Ünlü Fransız düşünür Jean Baudrillard (Jan Bodriyar)(*) Avrupalılarla Amerikalılar arasındaki temel farkı şöyle anlatır:
"Amerikalı, fikirlerinden yola çıkıp gerçeklik üretir, Avrupalı ise gerçekliği fikirlere ya da ideolojilere dönüştürür."
Peki, yukarıda tanımlamaya çalıştığımız Kadro Hareketi, sürekli değişen ve üstelik kendilerine ait olmayan bir gerçeklikle karşı karşıya kaldığında ne yapacaktır?
Hiç. Onlara söylenecektir ne yapacakları.
Şimdi az çok portresini çizdiğimiz bu oluşumun olası liderini de tanıyalım.
Hani, bazı insanlar kendi söylemlerinde aşırı kibardır ve en soylu düşüncelere sahipmiş gibi davranırlar ya, bu da öyle. Yukarıda da çıtlattım. Bir türlü temizlenmemiş ergen gırtlağı sesiyle konuşurken matematiksel dikkatiyle ideal insan portresi çizmek ister. Eski Fransa'da Honnête Homme (Onet Om) diye bir tanım vardı; kültürlü, bilgiçlik taslamayan, davranışlarında da hoş ve seçkin görünen, sözünün eri, örnek insanlar için kullanılırdı. Mevzumuzun kahramanı, yapay ve nafile bir çabayla bu tarifin içini doldurmaya çalışmaktadır ödeten beri. Ama öylesine sahicilikten uzaktır ki altı delik bir su testisi gibidir. Doldurdukça boşalır.

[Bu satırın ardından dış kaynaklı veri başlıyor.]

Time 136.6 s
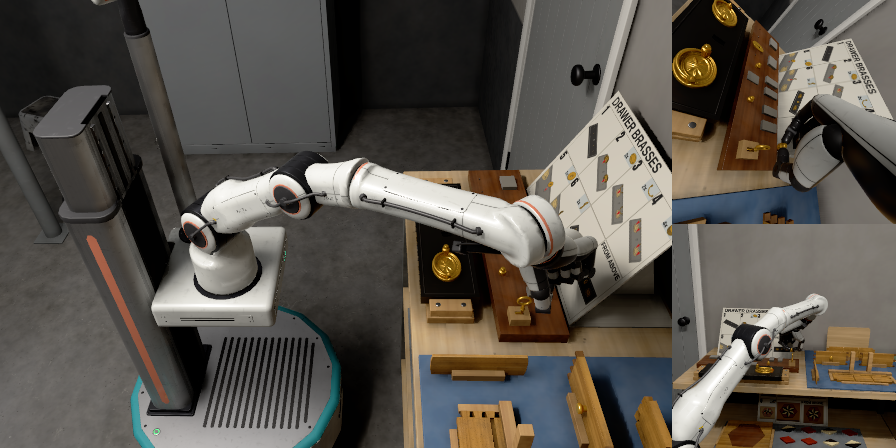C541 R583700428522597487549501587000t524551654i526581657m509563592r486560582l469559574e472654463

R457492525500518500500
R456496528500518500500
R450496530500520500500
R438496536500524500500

Son zamanlarda hayal ettiği zafer yolunun taşlarını tahsis edilen ikametgâhtan döşüyor.
İğne oyası gibi, ilmek ilmek örüyor.
Bir yandan Türkiye'nin her yerinde örgütlü bulunan insani yardım kuruluşları, STK'lar ve vakıflarla, öte yandan da gazetecilerle görüşüyor.
Kimileriyle; özellikle hemdert olduklarıyla halleşip sohbet ediyor, tasavvurlarını paylaşıyor. Görece temkinli olduklarına da "Biraz daha eleştirel olsanız keşke" diye akıl veriyor.
O resepsiyonda dakikalarca elimi tutup iltifatlar ettiğinde de ısınamamıştım ona.
Çıplak gözle fark edilemeyen belki ama fotoğraf objektiflerinin yakaladığı kaçamak bakışlarına da bir türlü alışamadım. Sanki gerçeklik aynasında kaybolacak ve silinip gidecekmiş izlenimi veren kibir abidesi bu politik kimliğe tahammül edebilmek yüksek hazmetme kapasitesi gerektiriyor.
İtiraf edeyim, o bende yok.
.....
(*)Jean Baudrillard2005 yılında Lettre Dergisinde yer alan bir makalesinde "Eski Yugoslavya'daki Müslümanların maruz kaldığı soykırım, Yeni Avrupa Düzeni'nin evrim sürecinde bir aşamadır. 'Etnik temizliğin' infazcısı olan Sırplar, yeni biçimlenen bir Avrupa'nın öncülüğünü yapıyorlar" diyerek bugünün Avrupası'nın işaretini verdi.